Tomahawk, WI 8/15/2013 (Basicsmedia) – There are numerous healthcare challenges which companies operating within this industry must overcome for their own survival. Reports indicate that the industry has been losing close to 500 people everyday, as a result of accidents, human errors and infections. Healthcare industry is in a mess, and there is need for this to be cleaned up so that companies such as MRGE, and others of a similar nature, can continue providing their services to patients. Some healthcare providers are guilty of advising their patients to go through procedures which are not necessary at all.

Let’s not forget that healthcare is quite expensive and beyond the reach of many patients. Added to this is the fact that some procedures which may be recommended by healthcare specialists, are not covered under medical insurance thus forcing patients to dig deeper into their own pockets and resources to pay these fees. One of the most common procedures is one known as early elective deliveries where women who are into their 37th-39th week of pregnancy are asked by their healthcare providers to undergo the same. These deliveries are unsafe and quite costly.

MRGE Needs To Be Innovative To Attract Profits

It is in such an environment that Merge Healthcare Inc. (NASDAQ:MRGE) has to operate. Therefore, based on the current situation being experienced in the healthcare industry, it doesn’t come as too much of a shocker to notice that the company may have reported profits, but its revenues weren’t what was really expected. All in all, the company failed to meet the figures which analysts, especially those in Wall Street, had estimated. Shareholders must have been quite taken aback by the revenue miss as reported by MRGE.

It’s not the shareholders only who were displeased by what happened with Merge Healthcare Incorporated (NASDAQ: MRGE), in terms of the recently announced financial results. The disappointing results affected the top managements as well, as was demonstrated through the speech made by the Chairman of the Board, Michael W. Ferro Jnr. Incidentally he is also the largest shareholder. While there are fears that the company could be heading back to where it was rescued from five years ago, there is reason to believe that the current situation is a one-off.

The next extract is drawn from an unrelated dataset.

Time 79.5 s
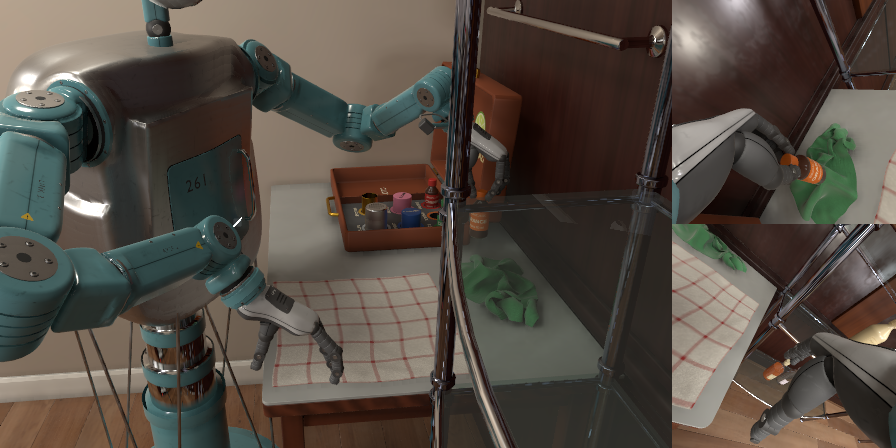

MRGE Must Operate Under Stable Leadership

The decision by top executives at MRGE to continue operating under the leadership of Nancy Koenig and Justin Dearborn, is quite commendable. The two were responsible for getting the company out of the financial mess it found itself under some five years ago. It appears that the board is still convinced that the two can get the firm out of the financially poor results which were recently announced. This demonstrates that the two enjoy confidence from the board, and they need this in order to overcome the challenges facing the company and industry as a whole.

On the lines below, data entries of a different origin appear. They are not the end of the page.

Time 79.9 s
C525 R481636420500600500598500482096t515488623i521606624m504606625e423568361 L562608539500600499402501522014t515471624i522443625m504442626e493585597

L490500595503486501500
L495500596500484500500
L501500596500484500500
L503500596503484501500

As an analyst, I believe the company’s future outlook is not so bad. I think the company is in a good moment and that this will be replicated in its financial results to be released in the next quarter. If the healthcare industry picks up and cleans all the mess found therein, companies such as Merge Healthcare, which has a market cap of around $227.12 million and depend on this sector, will benefit greatly. Some of the competitors this company deals with include GE Healthcare Ltd, and McKesson Corporation, to mention a few.

MRGE has a lot of work to do in order to catch up with companies such as Cerner Corporation (NASDAQ:CERN) which is a top performer in this industry, but hopefully it will get there.